The retention is stupid low (0.3-0.5g), the workflow is elegant and fast (12-15 second grind time), it's whisper-quiet (65dB), and the design is gorgeous. Every morning when I walk into my kitchen, seeing the Ode Gen 2 on my counter makes me weirdly happy. Fellow nailed the user experience - one dial, one button, perfect coffee. Even my non-coffee-nerd friends can use it immediately.

BUT - and this is a big but - it can't do espresso (seriously, I tried, failed spectacularly), it costs $400-450 when capable budget grinders cost half that, and it only does filter coffee. The 80g hopper is tiny, static can be annoying in winter, and it's definitely overkill if you're drinking grocery store beans.

So who should buy this? Pour-over enthusiasts who are serious about specialty coffee and don't need espresso capability. If you've already invested in quality brewing equipment (nice kettle, scale, dripper), and you're buying $20-25 specialty beans, and you want to unlock what those beans can actually do - yeah, the Ode Gen 2 is worth it. It's genuinely the best filter coffee grinder for home use under $500.

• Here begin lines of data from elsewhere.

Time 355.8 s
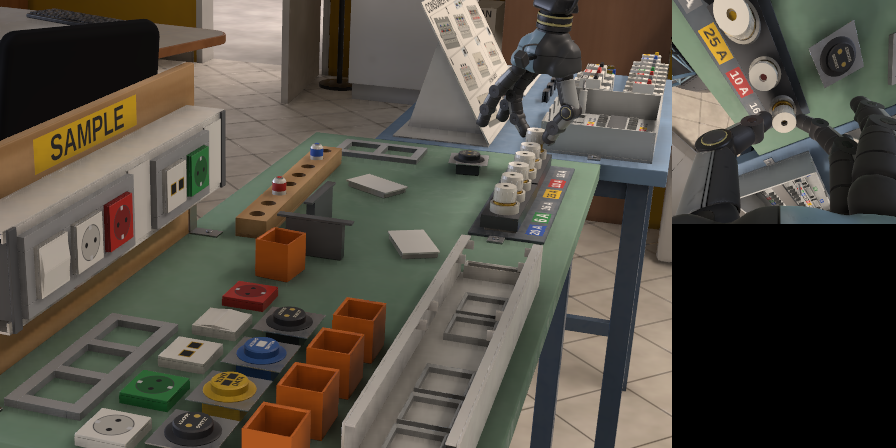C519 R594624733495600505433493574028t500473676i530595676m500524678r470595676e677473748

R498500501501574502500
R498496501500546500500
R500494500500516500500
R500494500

Who should skip it? Anyone who needs espresso, anyone on a budget, anyone who wants one grinder to do everything, and anyone who mostly drinks dark roasts. If that's you, get the Baratza Encore ESP ($200) or the DF64 ($450) instead.

Personally? I'm keeping mine. It's become the centerpiece of my morning ritual, and the coffee I'm brewing has never tasted better. Yeah, it's expensive and limited, but sometimes specialized tools that do one thing perfectly are worth the premium.

If you're a filter coffee nerd like me and you're ready to take your pour-over game to the next level, the Fellow Ode Gen 2 will blow your mind. Just don't try to make espresso with it - trust me on that one.